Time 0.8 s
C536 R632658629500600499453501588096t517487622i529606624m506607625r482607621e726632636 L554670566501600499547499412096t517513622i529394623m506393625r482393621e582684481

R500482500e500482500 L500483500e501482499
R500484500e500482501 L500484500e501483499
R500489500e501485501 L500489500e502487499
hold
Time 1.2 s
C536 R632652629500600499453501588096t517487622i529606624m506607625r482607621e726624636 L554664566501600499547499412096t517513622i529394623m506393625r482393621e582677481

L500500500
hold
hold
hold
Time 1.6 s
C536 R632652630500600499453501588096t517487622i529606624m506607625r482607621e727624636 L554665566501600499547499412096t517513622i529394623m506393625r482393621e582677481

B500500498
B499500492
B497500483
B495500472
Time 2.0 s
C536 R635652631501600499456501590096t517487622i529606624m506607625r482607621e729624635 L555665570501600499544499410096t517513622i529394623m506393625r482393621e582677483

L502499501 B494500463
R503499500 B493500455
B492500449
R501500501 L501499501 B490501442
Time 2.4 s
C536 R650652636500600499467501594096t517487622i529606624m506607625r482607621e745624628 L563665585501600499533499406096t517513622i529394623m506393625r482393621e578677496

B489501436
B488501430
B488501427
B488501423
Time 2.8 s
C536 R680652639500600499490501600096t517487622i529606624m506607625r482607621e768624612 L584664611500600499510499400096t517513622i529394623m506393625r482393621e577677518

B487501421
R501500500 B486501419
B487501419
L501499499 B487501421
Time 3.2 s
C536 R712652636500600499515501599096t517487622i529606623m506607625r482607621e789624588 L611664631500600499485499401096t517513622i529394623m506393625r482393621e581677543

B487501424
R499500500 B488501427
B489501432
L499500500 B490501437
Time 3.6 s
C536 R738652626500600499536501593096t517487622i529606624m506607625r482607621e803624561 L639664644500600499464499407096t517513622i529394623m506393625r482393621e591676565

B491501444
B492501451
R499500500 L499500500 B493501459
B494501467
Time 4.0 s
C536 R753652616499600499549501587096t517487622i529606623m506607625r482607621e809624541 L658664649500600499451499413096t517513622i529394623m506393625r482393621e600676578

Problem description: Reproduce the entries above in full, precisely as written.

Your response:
Time 0.8 s
C536 R632658629500600499453501588096t517487622i529606624m506607625r482607621e726632636 L554670566501600499547499412096t517513622i529394623m506393625r482393621e582684481

R500482500e500482500 L500483500e501482499
R500484500e500482501 L500484500e501483499
R500489500e501485501 L500489500e502487499
hold
Time 1.2 s
C536 R632652629500600499453501588096t517487622i529606624m506607625r482607621e726624636 L554664566501600499547499412096t517513622i529394623m506393625r482393621e582677481

L500500500
hold
hold
hold
Time 1.6 s
C536 R632652630500600499453501588096t517487622i529606624m506607625r482607621e727624636 L554665566501600499547499412096t517513622i529394623m506393625r482393621e582677481

B500500498
B499500492
B497500483
B495500472
Time 2.0 s
C536 R635652631501600499456501590096t517487622i529606624m506607625r482607621e729624635 L555665570501600499544499410096t517513622i529394623m506393625r482393621e582677483

L502499501 B494500463
R503499500 B493500455
B492500449
R501500501 L501499501 B490501442
Time 2.4 s
C536 R650652636500600499467501594096t517487622i529606624m506607625r482607621e745624628 L563665585501600499533499406096t517513622i529394623m506393625r482393621e578677496

B489501436
B488501430
B488501427
B488501423
Time 2.8 s
C536 R680652639500600499490501600096t517487622i529606624m506607625r482607621e768624612 L584664611500600499510499400096t517513622i529394623m506393625r482393621e577677518

B487501421
R501500500 B486501419
B487501419
L501499499 B487501421
Time 3.2 s
C536 R712652636500600499515501599096t517487622i529606623m506607625r482607621e789624588 L611664631500600499485499401096t517513622i529394623m506393625r482393621e581677543

B487501424
R499500500 B488501427
B489501432
L499500500 B490501437
Time 3.6 s
C536 R738652626500600499536501593096t517487622i529606624m506607625r482607621e803624561 L639664644500600499464499407096t517513622i529394623m506393625r482393621e591676565

B491501444
B492501451
R499500500 L499500500 B493501459
B494501467
Time 4.0 s
C536 R753652616499600499549501587096t517487622i529606623m506607625r482607621e809624541 L658664649500600499451499413096t517513622i529394623m506393625r482393621e600676578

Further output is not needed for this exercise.